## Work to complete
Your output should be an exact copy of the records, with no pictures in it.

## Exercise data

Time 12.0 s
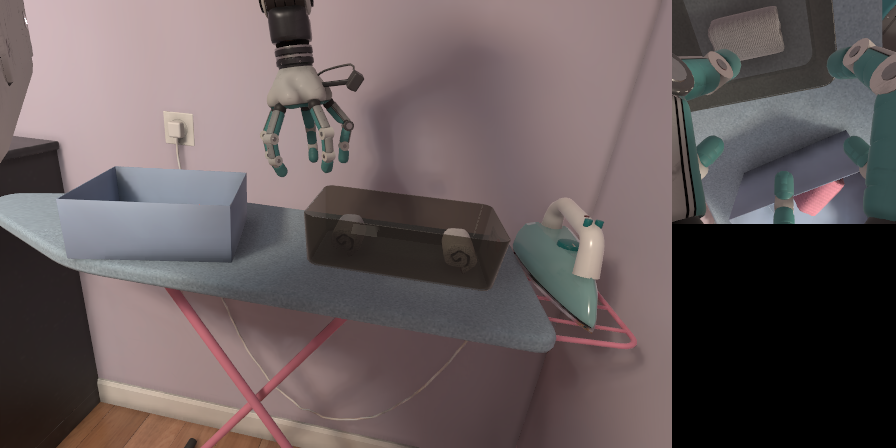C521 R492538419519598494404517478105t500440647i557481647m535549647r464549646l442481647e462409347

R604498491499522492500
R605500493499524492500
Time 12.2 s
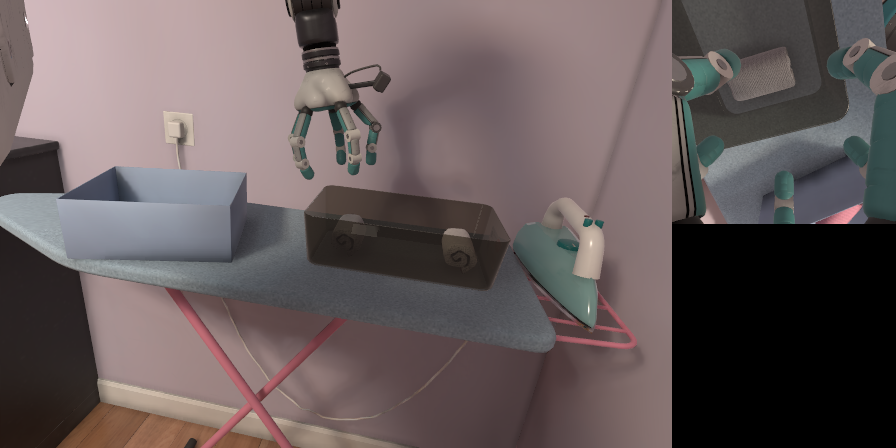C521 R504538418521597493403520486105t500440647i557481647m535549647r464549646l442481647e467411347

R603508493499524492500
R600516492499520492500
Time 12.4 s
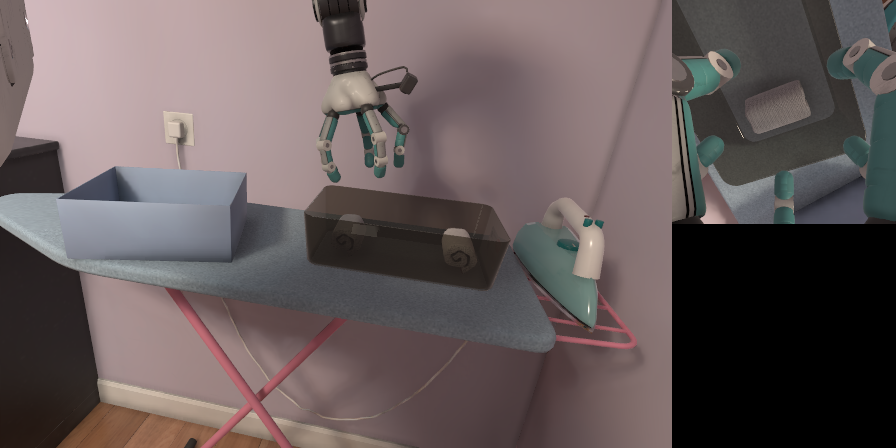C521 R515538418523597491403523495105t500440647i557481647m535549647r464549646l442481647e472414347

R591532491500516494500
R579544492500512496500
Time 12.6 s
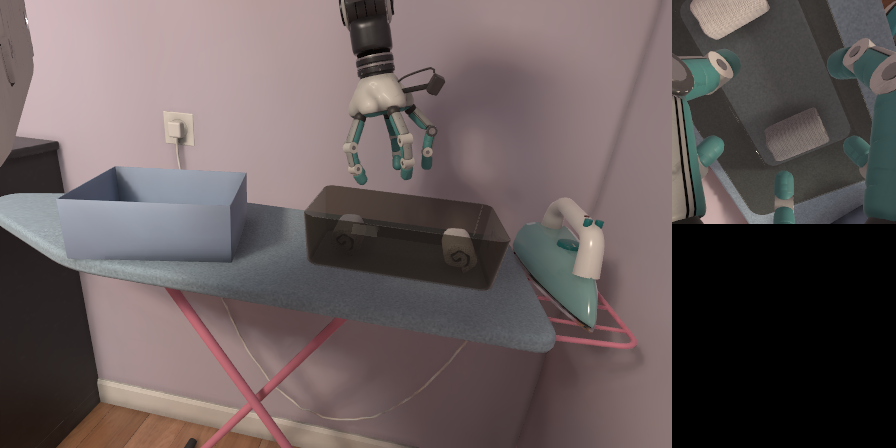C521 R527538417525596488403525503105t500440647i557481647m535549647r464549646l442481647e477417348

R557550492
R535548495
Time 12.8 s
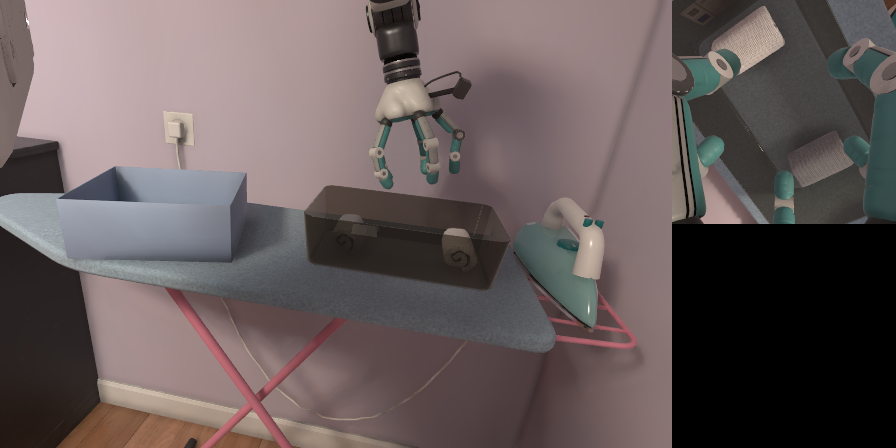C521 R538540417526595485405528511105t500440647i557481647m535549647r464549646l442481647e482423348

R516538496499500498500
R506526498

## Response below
Time 12.0 s
C521 R492538419519598494404517478105t500440647i557481647m535549647r464549646l442481647e462409347

R604498491499522492500
R605500493499524492500
Time 12.2 s
C521 R504538418521597493403520486105t500440647i557481647m535549647r464549646l442481647e467411347

R603508493499524492500
R600516492499520492500
Time 12.4 s
C521 R515538418523597491403523495105t500440647i557481647m535549647r464549646l442481647e472414347

R591532491500516494500
R579544492500512496500
Time 12.6 s
C521 R527538417525596488403525503105t500440647i557481647m535549647r464549646l442481647e477417348

R557550492
R535548495
Time 12.8 s
C521 R538540417526595485405528511105t500440647i557481647m535549647r464549646l442481647e482423348

R516538496499500498500
R506526498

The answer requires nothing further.